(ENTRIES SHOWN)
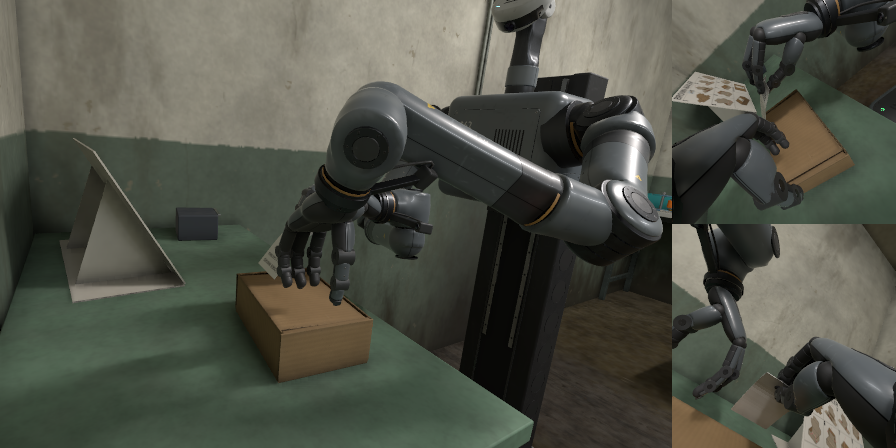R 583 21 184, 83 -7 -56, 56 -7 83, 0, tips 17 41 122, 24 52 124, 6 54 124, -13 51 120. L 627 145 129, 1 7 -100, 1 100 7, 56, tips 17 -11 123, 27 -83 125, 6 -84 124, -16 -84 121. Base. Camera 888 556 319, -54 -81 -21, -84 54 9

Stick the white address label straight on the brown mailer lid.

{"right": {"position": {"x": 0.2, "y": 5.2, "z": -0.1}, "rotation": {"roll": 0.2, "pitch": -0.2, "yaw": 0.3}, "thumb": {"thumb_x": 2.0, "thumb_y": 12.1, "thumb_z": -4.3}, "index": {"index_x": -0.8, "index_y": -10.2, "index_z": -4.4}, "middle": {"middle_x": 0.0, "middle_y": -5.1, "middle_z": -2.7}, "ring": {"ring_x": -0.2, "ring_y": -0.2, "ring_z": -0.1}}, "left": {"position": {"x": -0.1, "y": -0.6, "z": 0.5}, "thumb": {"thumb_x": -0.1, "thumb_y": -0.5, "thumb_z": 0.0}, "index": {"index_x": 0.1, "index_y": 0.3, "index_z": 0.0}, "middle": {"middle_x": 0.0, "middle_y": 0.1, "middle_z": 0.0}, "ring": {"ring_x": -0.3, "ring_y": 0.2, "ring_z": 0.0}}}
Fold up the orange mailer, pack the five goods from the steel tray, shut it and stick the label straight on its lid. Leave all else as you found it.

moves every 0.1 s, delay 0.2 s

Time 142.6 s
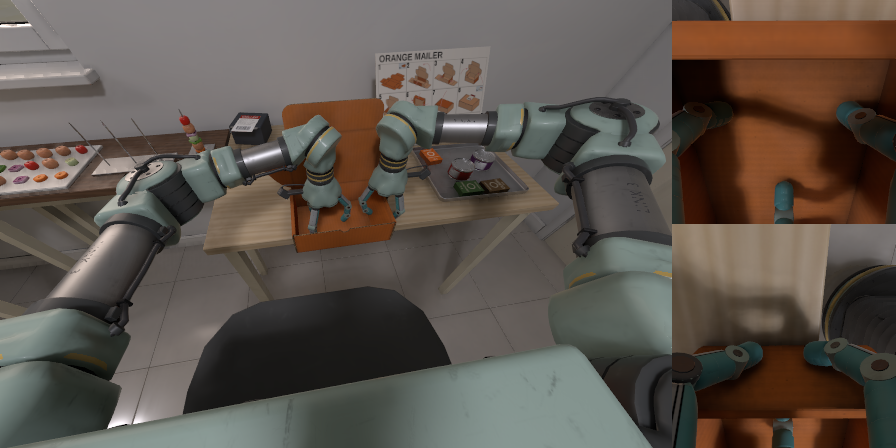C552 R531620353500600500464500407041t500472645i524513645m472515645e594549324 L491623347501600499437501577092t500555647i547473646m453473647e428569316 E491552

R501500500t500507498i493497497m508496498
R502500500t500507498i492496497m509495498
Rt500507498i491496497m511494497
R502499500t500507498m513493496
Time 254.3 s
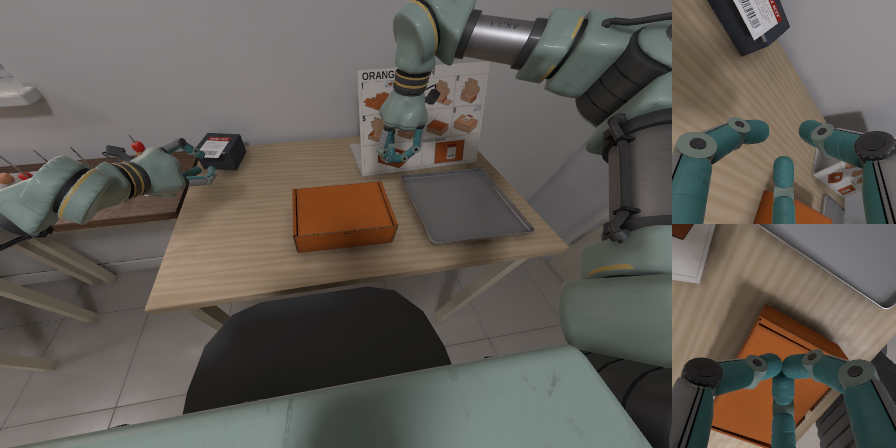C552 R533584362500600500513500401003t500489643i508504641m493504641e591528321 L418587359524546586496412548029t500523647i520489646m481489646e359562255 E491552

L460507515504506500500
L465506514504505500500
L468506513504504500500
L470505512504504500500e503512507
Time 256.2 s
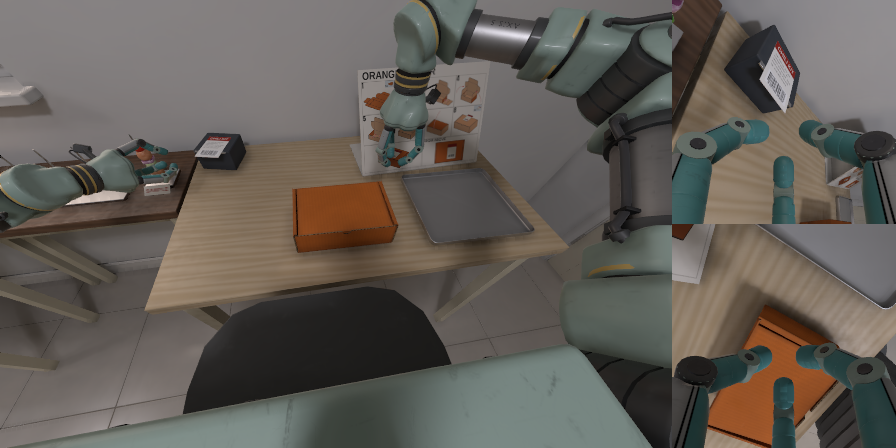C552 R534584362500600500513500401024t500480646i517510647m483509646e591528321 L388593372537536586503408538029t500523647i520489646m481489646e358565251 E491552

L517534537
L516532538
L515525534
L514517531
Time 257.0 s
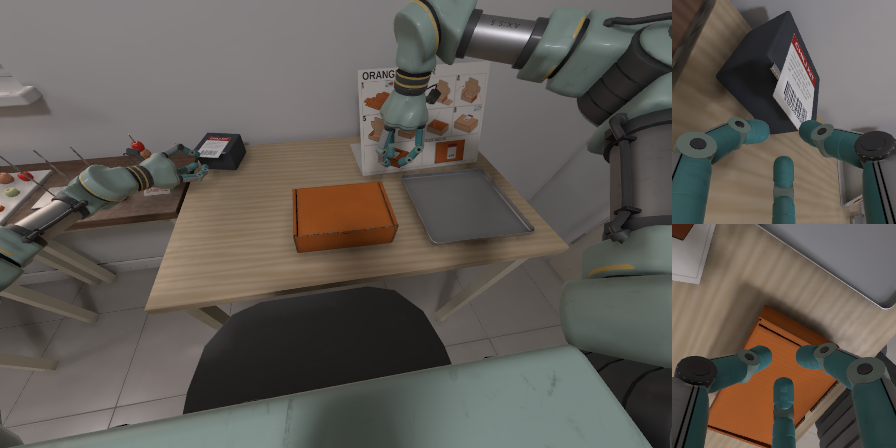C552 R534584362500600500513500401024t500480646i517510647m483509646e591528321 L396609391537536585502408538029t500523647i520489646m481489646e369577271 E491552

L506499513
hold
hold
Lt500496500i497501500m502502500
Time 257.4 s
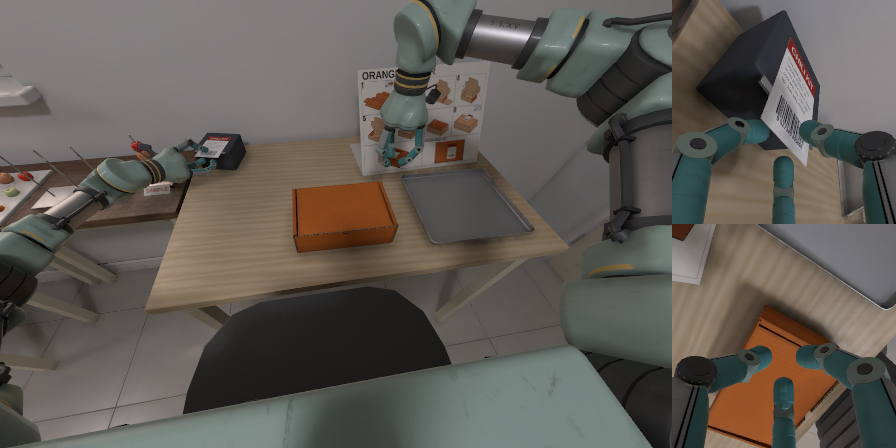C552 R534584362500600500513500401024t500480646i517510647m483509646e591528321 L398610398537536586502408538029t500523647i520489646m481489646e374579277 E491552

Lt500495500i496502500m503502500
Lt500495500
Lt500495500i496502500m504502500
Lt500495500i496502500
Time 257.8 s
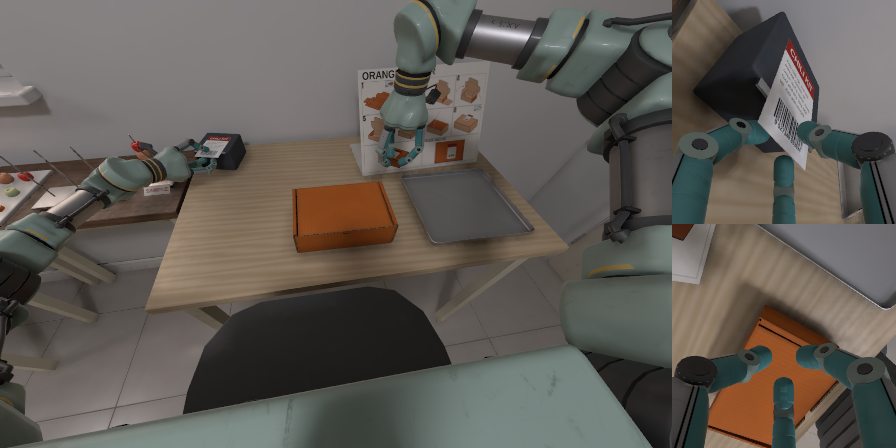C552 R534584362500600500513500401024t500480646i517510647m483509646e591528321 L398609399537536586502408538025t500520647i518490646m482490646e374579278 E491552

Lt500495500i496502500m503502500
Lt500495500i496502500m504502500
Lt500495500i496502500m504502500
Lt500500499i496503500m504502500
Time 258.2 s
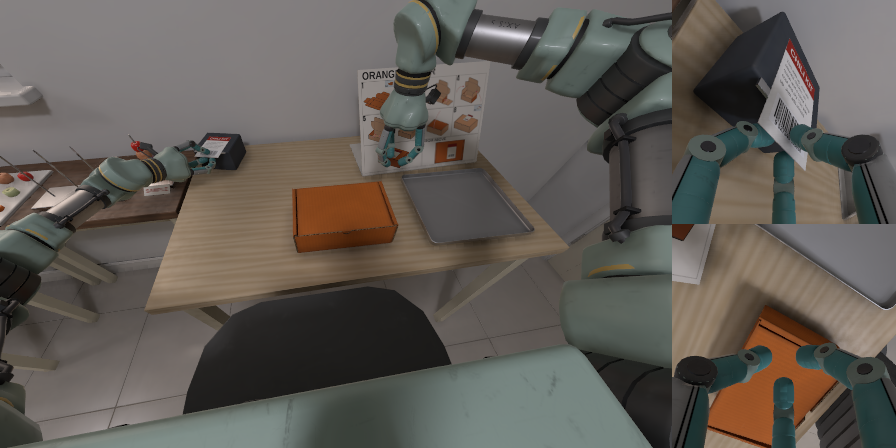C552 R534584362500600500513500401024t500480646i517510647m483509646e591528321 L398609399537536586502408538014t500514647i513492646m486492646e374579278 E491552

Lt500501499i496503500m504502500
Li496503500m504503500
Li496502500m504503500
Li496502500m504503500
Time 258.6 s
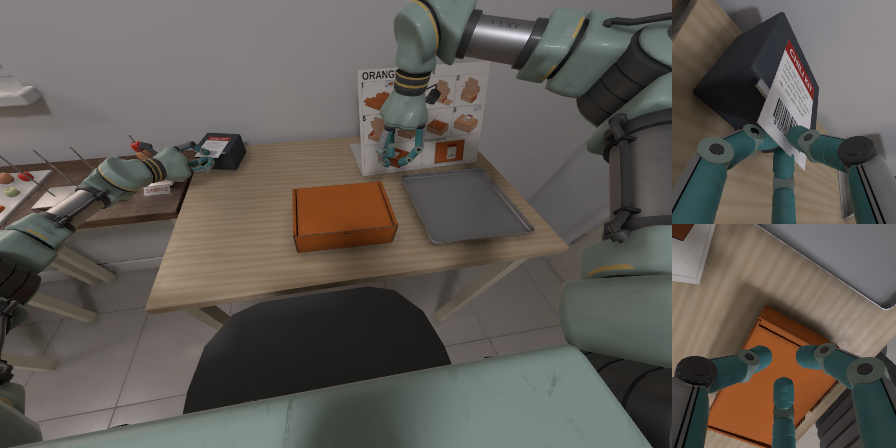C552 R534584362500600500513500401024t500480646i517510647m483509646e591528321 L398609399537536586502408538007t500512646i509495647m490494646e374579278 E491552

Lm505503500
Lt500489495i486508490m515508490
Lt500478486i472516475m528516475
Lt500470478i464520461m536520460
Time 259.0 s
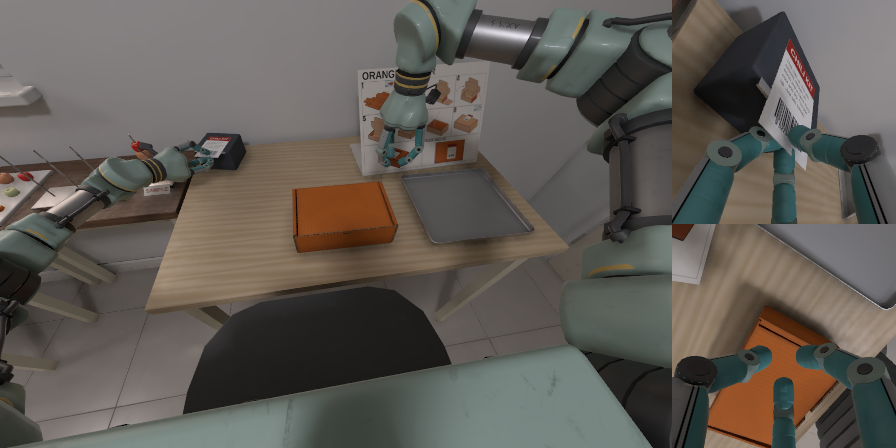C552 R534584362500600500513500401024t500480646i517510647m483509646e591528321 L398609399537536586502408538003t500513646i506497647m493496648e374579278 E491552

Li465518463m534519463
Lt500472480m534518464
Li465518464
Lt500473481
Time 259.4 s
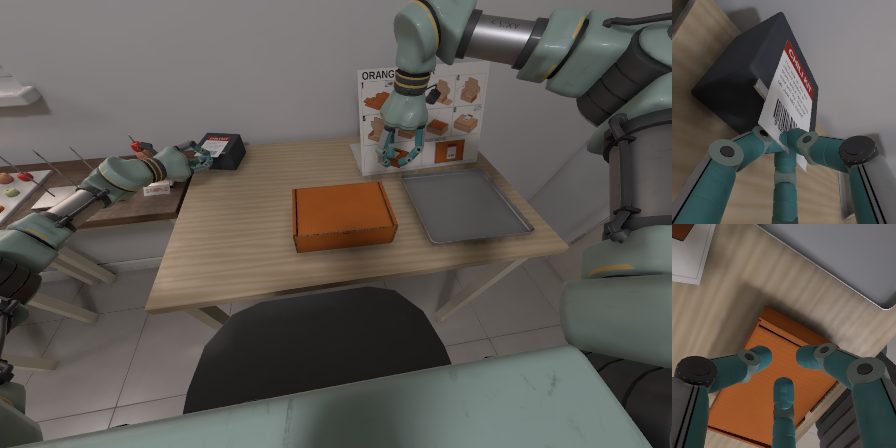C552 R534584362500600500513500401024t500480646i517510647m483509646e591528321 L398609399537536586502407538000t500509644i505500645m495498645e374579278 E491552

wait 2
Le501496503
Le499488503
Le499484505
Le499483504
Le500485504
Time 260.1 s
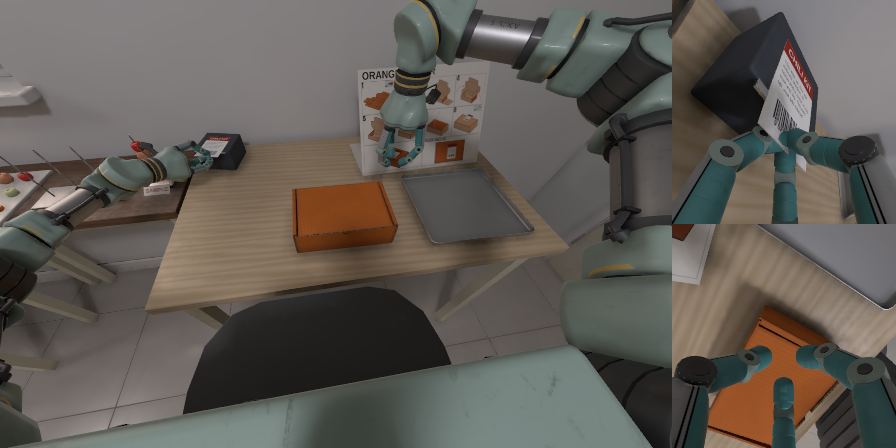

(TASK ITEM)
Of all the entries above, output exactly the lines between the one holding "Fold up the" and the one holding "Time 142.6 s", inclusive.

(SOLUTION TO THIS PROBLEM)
Fold up the orange mailer, pack the five goods from the steel tray, shut it and stick the label straight on its lid. Leave all else as you found it.

moves every 0.1 s, delay 0.2 s

Time 142.6 s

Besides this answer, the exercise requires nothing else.